Ma relation avec Weddadi Ould Môme n’était pas très profonde au point de façon fréquente.
Durant mon adolescence, je suivais ce champion de la course de motos. À l’instar de nombreux jeunes de Nouakchott, j’étais admiratif qu’il eût troqué l’abaya du derviche contre l’uniforme de motocycliste, à contre-courant des diktats sociaux, dans un sport inapproprié pour les gens de bonne famille chez nous.
Weddadi mena sa petite révolution, leurs remontrances ne le firent pas fléchir, ni leurs craintes des dangers du fer et de ses méfaits, car ses bienfaits, eux, valaient le défi et le goût du risque et de l’aventure. C’est ainsi que Weddadi aimait à mettre le pied à l’étrier de ses gros bolides.

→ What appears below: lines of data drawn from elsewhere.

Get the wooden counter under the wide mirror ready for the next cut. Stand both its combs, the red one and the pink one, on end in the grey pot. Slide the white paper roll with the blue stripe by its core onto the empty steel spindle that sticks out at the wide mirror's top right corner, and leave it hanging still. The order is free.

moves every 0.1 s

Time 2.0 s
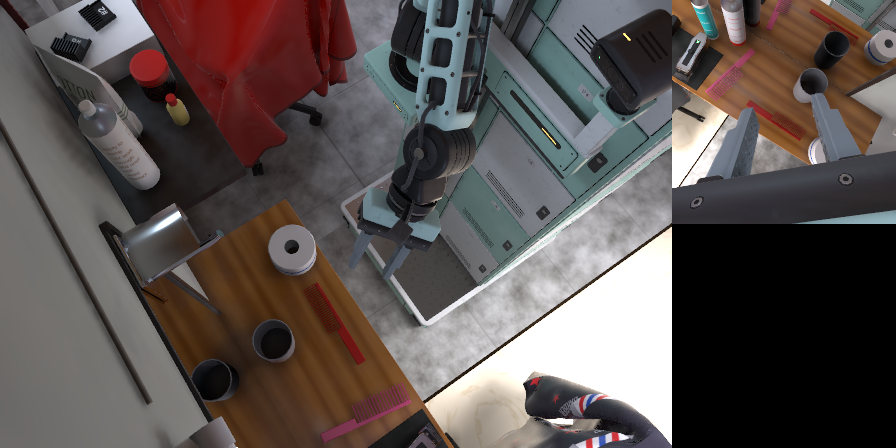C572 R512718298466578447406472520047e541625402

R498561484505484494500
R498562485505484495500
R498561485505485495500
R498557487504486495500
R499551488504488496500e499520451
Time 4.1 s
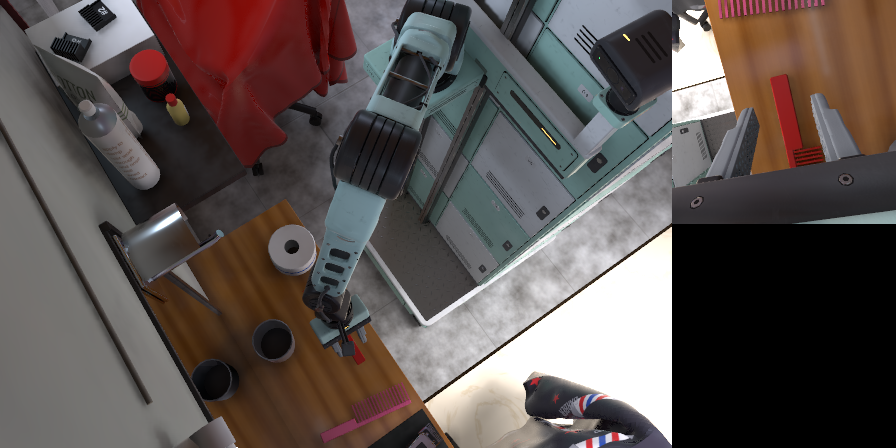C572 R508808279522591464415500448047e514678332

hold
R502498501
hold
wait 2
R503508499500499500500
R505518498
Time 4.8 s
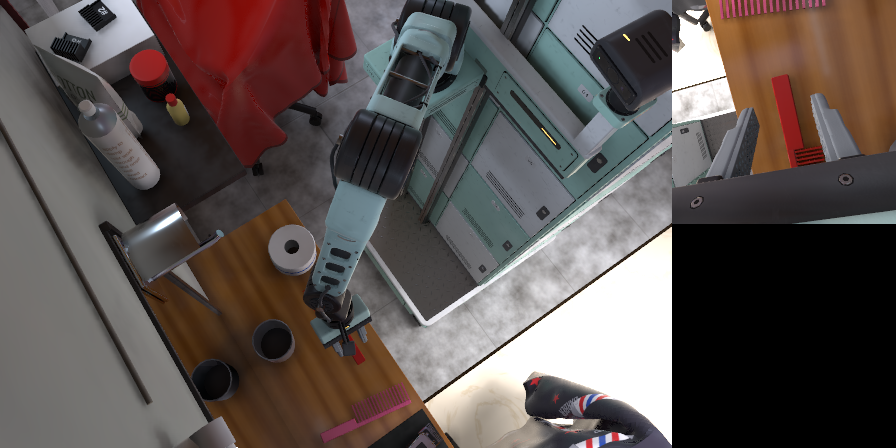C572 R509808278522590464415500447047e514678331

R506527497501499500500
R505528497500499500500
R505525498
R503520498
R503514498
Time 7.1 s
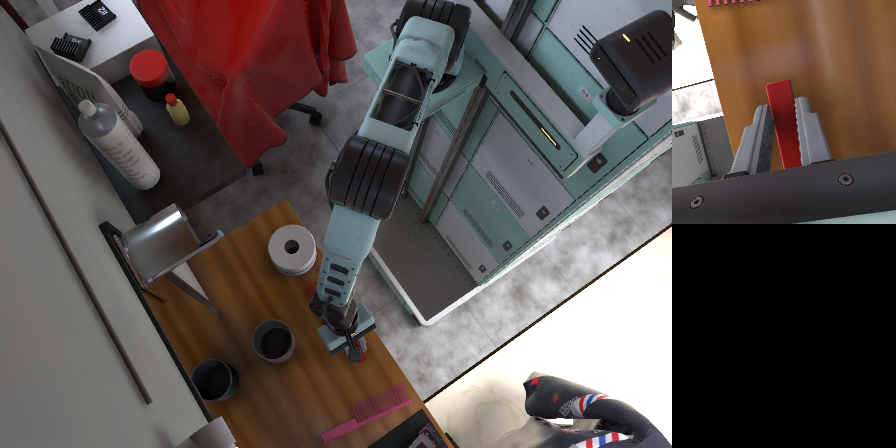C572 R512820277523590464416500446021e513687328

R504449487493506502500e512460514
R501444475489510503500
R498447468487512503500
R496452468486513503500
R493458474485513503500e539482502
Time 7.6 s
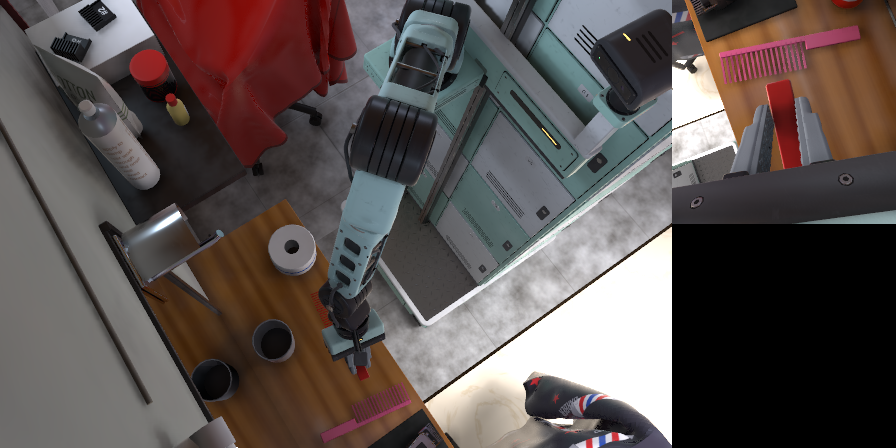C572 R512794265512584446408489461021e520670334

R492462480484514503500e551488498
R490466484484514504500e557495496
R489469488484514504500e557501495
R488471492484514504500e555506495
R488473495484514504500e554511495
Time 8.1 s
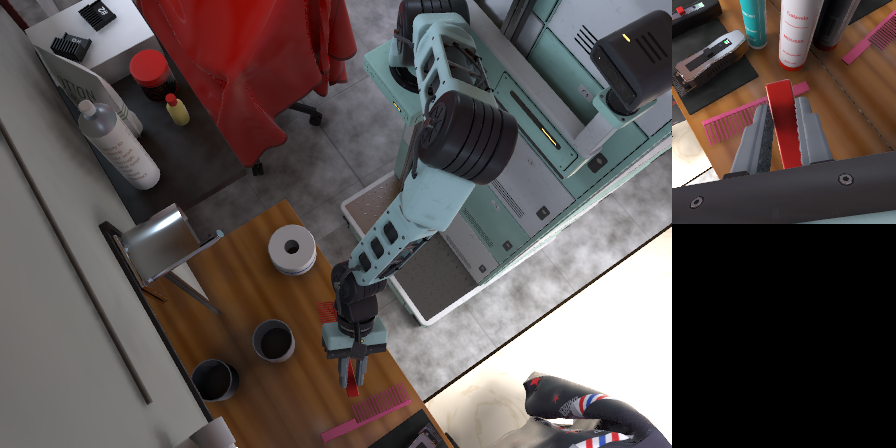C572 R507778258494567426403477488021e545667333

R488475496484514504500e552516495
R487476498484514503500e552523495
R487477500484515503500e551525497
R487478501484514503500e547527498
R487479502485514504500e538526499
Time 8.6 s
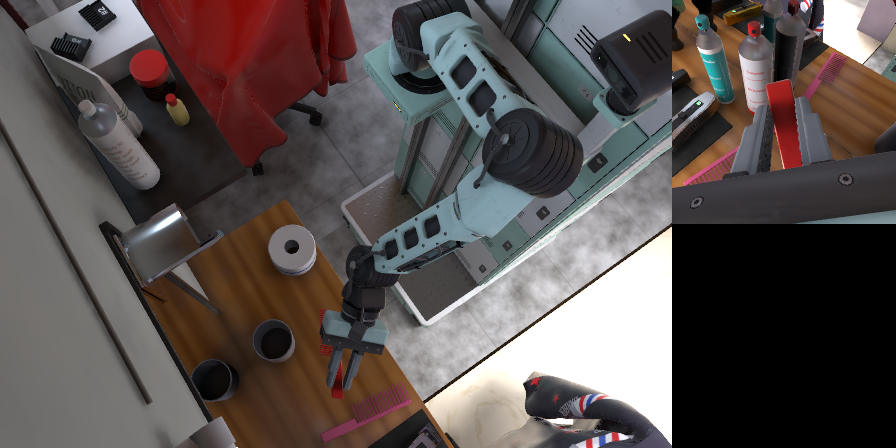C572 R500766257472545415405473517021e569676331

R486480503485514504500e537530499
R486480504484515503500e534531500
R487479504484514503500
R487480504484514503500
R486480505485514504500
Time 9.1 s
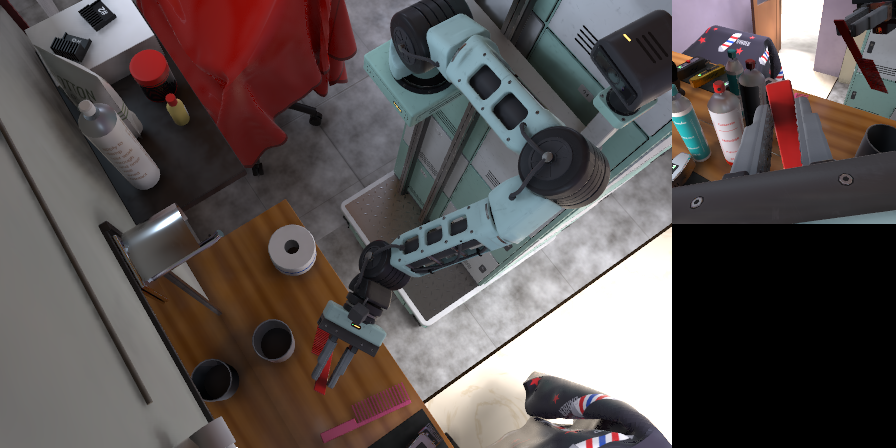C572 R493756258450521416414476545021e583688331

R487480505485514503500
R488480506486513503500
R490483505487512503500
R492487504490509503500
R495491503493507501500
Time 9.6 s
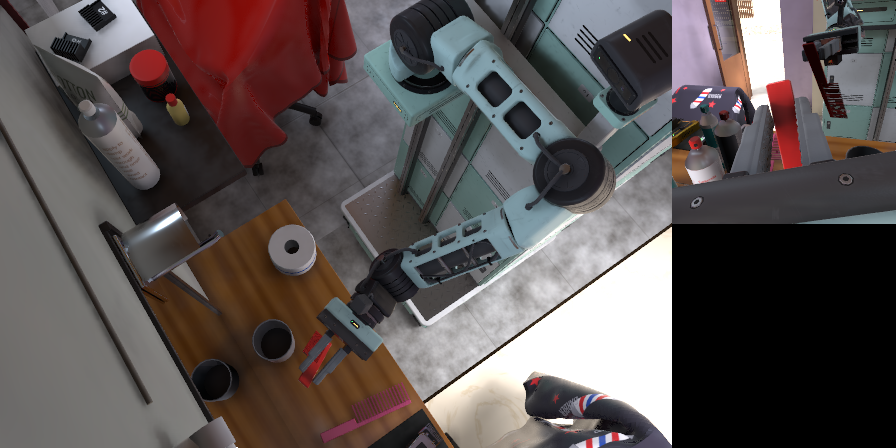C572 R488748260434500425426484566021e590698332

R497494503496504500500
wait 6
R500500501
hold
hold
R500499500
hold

Puis, l’occasion se présenta il y a quelques années de connaître une autre dimension de l’homme, que j’étais à mille lieues de deviner chez un jeune féru des sports mécaniques, attentif aux plus petits détails pour ne pas perdre le moindre mile, qui aimait à vérifier freins, accélérateur, bougies…

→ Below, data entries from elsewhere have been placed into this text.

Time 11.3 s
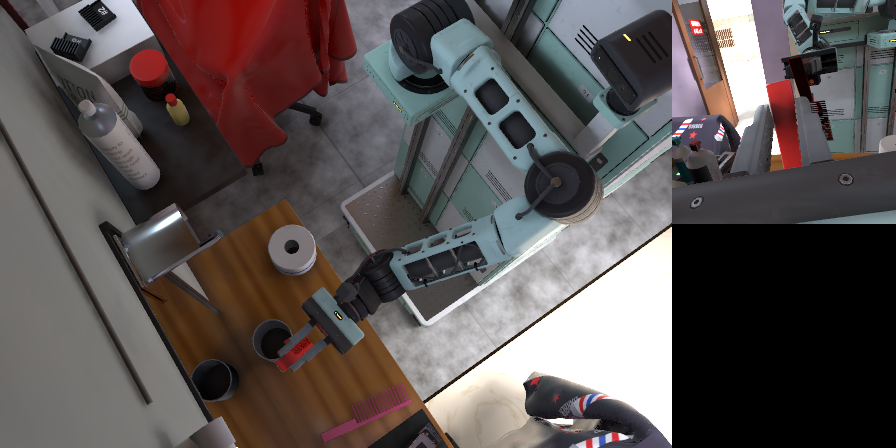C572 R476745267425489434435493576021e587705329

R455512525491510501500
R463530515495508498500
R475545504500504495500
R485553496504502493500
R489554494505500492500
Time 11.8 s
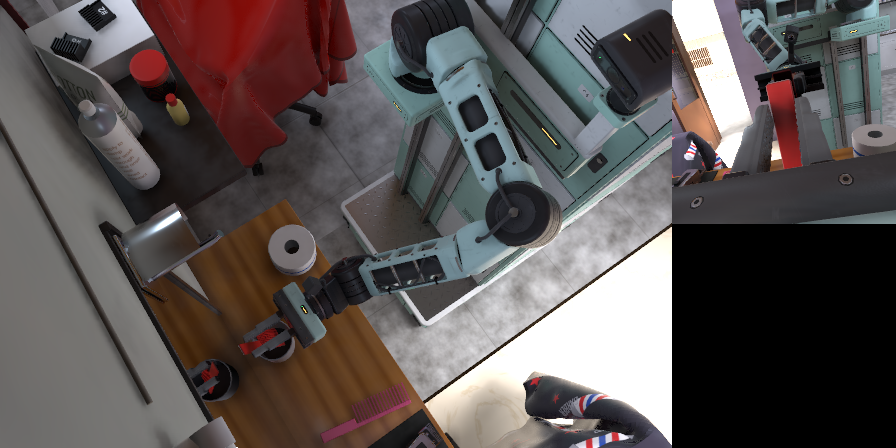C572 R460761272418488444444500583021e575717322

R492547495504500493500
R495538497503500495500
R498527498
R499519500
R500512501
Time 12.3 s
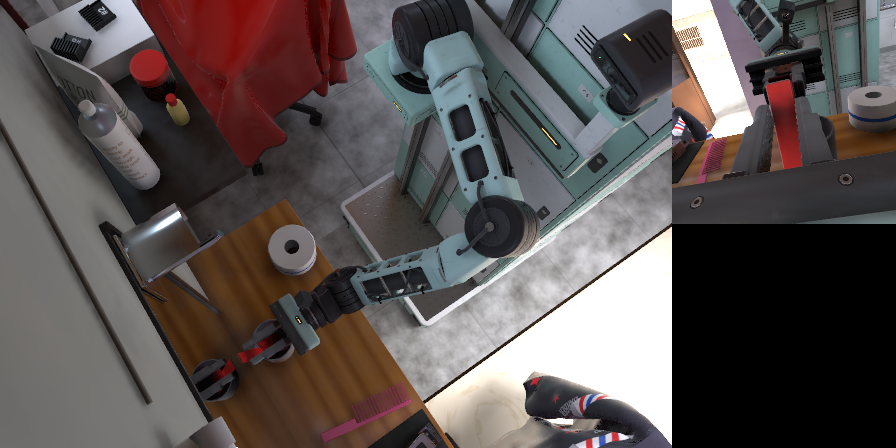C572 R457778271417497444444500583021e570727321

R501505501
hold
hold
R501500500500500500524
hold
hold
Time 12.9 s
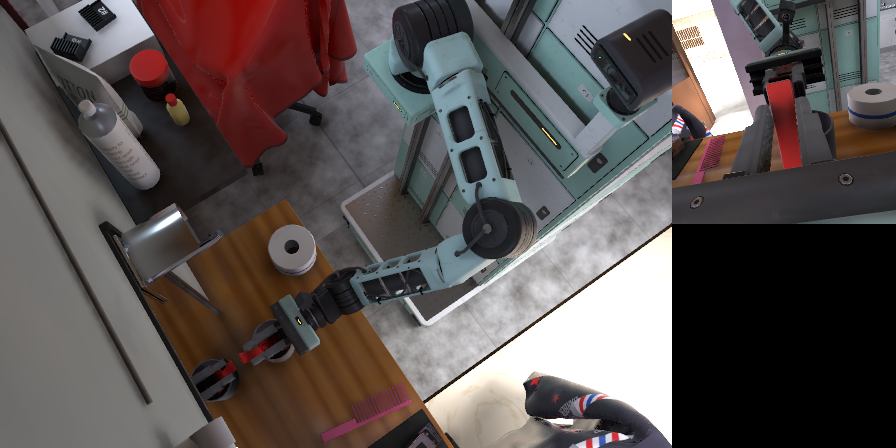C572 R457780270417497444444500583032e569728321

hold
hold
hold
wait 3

Je découvris Weddadi l’honnête homme du Bilad Chinguitt, récitant le Noble Coran, les Hadiths, connaissant l’histoire des anciens et des civilisations disparues. Je découvris un derviche qui grandit parmi des initiés. Je ne tardai pas à découvrir, au gré des rencontres, sa bonté, son humour délicieux, son esprit enjoué.

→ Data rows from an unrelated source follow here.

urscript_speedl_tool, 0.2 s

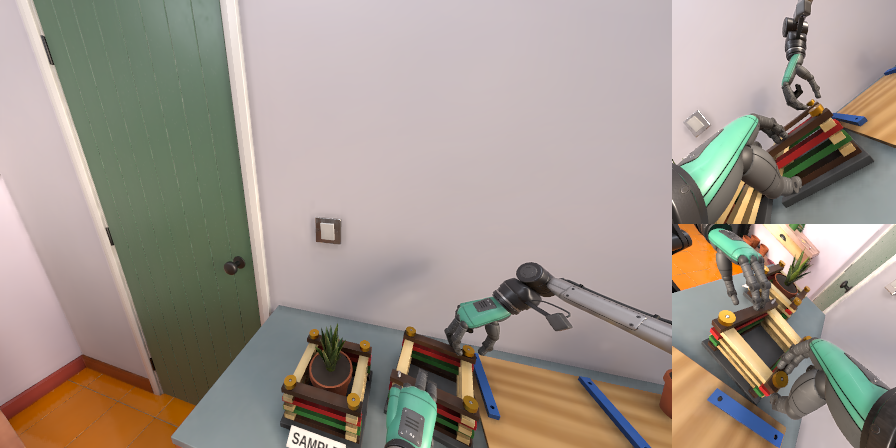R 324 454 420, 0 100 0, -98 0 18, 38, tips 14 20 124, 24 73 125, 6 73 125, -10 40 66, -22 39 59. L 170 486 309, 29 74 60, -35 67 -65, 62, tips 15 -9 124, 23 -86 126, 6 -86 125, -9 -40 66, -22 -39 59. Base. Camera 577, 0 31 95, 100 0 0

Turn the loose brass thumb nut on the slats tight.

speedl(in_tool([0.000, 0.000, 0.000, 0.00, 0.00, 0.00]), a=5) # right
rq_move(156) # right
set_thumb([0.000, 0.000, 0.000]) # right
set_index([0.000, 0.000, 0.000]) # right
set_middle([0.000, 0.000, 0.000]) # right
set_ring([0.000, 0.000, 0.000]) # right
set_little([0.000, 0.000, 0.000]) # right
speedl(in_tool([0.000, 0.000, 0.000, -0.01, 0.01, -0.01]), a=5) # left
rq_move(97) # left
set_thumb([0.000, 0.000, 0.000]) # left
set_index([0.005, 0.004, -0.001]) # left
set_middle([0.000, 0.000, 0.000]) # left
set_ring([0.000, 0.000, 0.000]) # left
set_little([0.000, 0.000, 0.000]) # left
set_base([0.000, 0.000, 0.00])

Weddadi n’était pas seulement le célèbre champion des courses régionales, ou le pilote casse-cou qui ne craignait pas la mort… il fut également un digne descendant de ses illustres ancêtres, les Ahlul-Bayt. Il était tout à la fois commentateur des Hadiths, critique, poète, conteur et littéraire.
Il y a un an, je fus évacué à l’Hôpital « Ibn Sina », en une nuit mémorable durant laquelle j’étais sûr d’avoir rendez-vous avec la mort. À mon entrée, Weddadi accompagnait son épouse qui était sous perfusion intraveineuse. Il se mit à me réconforter, me disant qu’il ne fallait pas m’inquiéter tant. Il riait et s’efforçait, malgré l’état de sa femme, de me rassurer et d’atténuer mon effroi, mon angoisse, jusqu’à ce que mon asthme disparût et que ma situation devînt normale.
Il me posait des questions sur les poèmes de certains poètes d’Iguidi et de Le’ghal et nous nous séparâmes sur un large sourire et des accolades. On se perdit de vue, jusqu’à notre rencontre fortuite sur la rue de la « SNDE ». Chacun de nous était dans une voiture. Il leva une main et m’adressa un sourire, je fis de même, mais il ne le vit que dans le rétroviseur.
Comme j’ignorais ce nous réservaient les jours, le secret du destin, je n’essayai point de lui transmettre mes salutations, de lui exprimer mon amour et le bonheur indicible qui m’étreignait lors de nos rencontres, si peu nombreuses à mon goût.
Il faut dire qu’il n’est point aisé de rattraper un intrépide héros, un vaillant champion.
Adieu, Weddadi Ould Mome. Tu vécus bon, noble, généreux, croyant. Tous surent que tu étais innocent, que ton cœur était exempt de haine. Et si, cette fois, ce cœur limpide, d’un blanc immaculé, te trahit cette fois, c’est que la Force Supérieure le contraignit et l’obligea de s’arrêter. Après tout et avant tout, c’est le destin et la mort est vraie. Pour toi, miséricorde et indulgence d’Allah. Qu’Allah te fasse entrer en Son Paradis. Toutes mes condoléances au peuple mauritanien. À Allah, nous appartenons et à Lui nous revenons.